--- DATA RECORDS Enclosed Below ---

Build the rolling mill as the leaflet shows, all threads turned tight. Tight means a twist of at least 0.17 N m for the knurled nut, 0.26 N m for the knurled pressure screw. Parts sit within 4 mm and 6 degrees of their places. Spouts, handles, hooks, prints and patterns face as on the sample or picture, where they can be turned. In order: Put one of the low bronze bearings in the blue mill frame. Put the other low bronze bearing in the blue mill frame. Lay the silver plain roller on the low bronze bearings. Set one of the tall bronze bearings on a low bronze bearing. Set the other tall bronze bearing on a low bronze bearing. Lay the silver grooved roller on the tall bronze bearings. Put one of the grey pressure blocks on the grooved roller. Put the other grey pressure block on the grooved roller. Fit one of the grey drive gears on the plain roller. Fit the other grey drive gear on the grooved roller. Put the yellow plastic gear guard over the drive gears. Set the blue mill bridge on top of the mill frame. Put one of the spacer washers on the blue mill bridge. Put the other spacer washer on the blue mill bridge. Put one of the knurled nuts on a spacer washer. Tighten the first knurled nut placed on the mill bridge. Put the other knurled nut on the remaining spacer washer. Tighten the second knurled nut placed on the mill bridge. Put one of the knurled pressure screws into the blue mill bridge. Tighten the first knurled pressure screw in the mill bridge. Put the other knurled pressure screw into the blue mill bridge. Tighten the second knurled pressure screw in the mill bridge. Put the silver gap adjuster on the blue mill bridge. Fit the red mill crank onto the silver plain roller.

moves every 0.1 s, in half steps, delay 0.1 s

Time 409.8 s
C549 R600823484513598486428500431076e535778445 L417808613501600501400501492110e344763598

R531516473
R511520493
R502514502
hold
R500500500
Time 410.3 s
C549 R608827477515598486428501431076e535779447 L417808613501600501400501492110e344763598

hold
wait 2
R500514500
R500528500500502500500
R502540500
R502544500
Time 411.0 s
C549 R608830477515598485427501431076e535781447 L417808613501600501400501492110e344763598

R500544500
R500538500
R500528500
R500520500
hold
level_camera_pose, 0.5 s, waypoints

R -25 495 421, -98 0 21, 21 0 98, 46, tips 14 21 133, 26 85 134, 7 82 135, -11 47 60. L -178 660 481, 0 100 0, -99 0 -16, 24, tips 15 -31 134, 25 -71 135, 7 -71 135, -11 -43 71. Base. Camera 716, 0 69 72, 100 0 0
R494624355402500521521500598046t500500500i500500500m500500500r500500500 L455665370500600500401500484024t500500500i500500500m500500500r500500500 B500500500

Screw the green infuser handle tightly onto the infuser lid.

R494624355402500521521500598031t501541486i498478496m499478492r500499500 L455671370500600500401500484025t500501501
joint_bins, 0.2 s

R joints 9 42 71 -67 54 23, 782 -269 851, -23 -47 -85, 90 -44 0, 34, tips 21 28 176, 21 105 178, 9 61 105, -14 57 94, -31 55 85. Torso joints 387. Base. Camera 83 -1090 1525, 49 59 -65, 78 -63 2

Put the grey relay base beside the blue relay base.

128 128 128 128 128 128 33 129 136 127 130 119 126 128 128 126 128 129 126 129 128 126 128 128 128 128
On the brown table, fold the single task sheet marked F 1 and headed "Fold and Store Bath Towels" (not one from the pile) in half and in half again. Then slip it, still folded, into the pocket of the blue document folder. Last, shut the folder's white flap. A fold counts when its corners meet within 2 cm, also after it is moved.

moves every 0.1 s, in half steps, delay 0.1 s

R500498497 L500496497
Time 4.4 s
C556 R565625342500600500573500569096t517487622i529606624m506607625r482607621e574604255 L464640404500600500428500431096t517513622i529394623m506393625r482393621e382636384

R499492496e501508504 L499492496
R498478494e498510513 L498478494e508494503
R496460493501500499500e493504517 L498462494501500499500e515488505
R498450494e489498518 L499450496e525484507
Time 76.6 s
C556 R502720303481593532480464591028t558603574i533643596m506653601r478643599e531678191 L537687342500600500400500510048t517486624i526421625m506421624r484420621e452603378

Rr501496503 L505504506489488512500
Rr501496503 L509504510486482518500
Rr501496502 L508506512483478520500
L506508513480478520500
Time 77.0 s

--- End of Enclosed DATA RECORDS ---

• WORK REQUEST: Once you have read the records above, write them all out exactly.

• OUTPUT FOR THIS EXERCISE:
Build the rolling mill as the leaflet shows, all threads turned tight. Tight means a twist of at least 0.17 N m for the knurled nut, 0.26 N m for the knurled pressure screw. Parts sit within 4 mm and 6 degrees of their places. Spouts, handles, hooks, prints and patterns face as on the sample or picture, where they can be turned. In order: Put one of the low bronze bearings in the blue mill frame. Put the other low bronze bearing in the blue mill frame. Lay the silver plain roller on the low bronze bearings. Set one of the tall bronze bearings on a low bronze bearing. Set the other tall bronze bearing on a low bronze bearing. Lay the silver grooved roller on the tall bronze bearings. Put one of the grey pressure blocks on the grooved roller. Put the other grey pressure block on the grooved roller. Fit one of the grey drive gears on the plain roller. Fit the other grey drive gear on the grooved roller. Put the yellow plastic gear guard over the drive gears. Set the blue mill bridge on top of the mill frame. Put one of the spacer washers on the blue mill bridge. Put the other spacer washer on the blue mill bridge. Put one of the knurled nuts on a spacer washer. Tighten the first knurled nut placed on the mill bridge. Put the other knurled nut on the remaining spacer washer. Tighten the second knurled nut placed on the mill bridge. Put one of the knurled pressure screws into the blue mill bridge. Tighten the first knurled pressure screw in the mill bridge. Put the other knurled pressure screw into the blue mill bridge. Tighten the second knurled pressure screw in the mill bridge. Put the silver gap adjuster on the blue mill bridge. Fit the red mill crank onto the silver plain roller.

moves every 0.1 s, in half steps, delay 0.1 s

Time 409.8 s
C549 R600823484513598486428500431076e535778445 L417808613501600501400501492110e344763598

R531516473
R511520493
R502514502
hold
R500500500
Time 410.3 s
C549 R608827477515598486428501431076e535779447 L417808613501600501400501492110e344763598

hold
wait 2
R500514500
R500528500500502500500
R502540500
R502544500
Time 411.0 s
C549 R608830477515598485427501431076e535781447 L417808613501600501400501492110e344763598

R500544500
R500538500
R500528500
R500520500
hold
level_camera_pose, 0.5 s, waypoints

R -25 495 421, -98 0 21, 21 0 98, 46, tips 14 21 133, 26 85 134, 7 82 135, -11 47 60. L -178 660 481, 0 100 0, -99 0 -16, 24, tips 15 -31 134, 25 -71 135, 7 -71 135, -11 -43 71. Base. Camera 716, 0 69 72, 100 0 0
R494624355402500521521500598046t500500500i500500500m500500500r500500500 L455665370500600500401500484024t500500500i500500500m500500500r500500500 B500500500

Screw the green infuser handle tightly onto the infuser lid.

R494624355402500521521500598031t501541486i498478496m499478492r500499500 L455671370500600500401500484025t500501501
joint_bins, 0.2 s

R joints 9 42 71 -67 54 23, 782 -269 851, -23 -47 -85, 90 -44 0, 34, tips 21 28 176, 21 105 178, 9 61 105, -14 57 94, -31 55 85. Torso joints 387. Base. Camera 83 -1090 1525, 49 59 -65, 78 -63 2

Put the grey relay base beside the blue relay base.

128 128 128 128 128 128 33 129 136 127 130 119 126 128 128 126 128 129 126 129 128 126 128 128 128 128
On the brown table, fold the single task sheet marked F 1 and headed "Fold and Store Bath Towels" (not one from the pile) in half and in half again. Then slip it, still folded, into the pocket of the blue document folder. Last, shut the folder's white flap. A fold counts when its corners meet within 2 cm, also after it is moved.

moves every 0.1 s, in half steps, delay 0.1 s

R500498497 L500496497
Time 4.4 s
C556 R565625342500600500573500569096t517487622i529606624m506607625r482607621e574604255 L464640404500600500428500431096t517513622i529394623m506393625r482393621e382636384

R499492496e501508504 L499492496
R498478494e498510513 L498478494e508494503
R496460493501500499500e493504517 L498462494501500499500e515488505
R498450494e489498518 L499450496e525484507
Time 76.6 s
C556 R502720303481593532480464591028t558603574i533643596m506653601r478643599e531678191 L537687342500600500400500510048t517486624i526421625m506421624r484420621e452603378

Rr501496503 L505504506489488512500
Rr501496503 L509504510486482518500
Rr501496502 L508506512483478520500
L506508513480478520500
Time 77.0 s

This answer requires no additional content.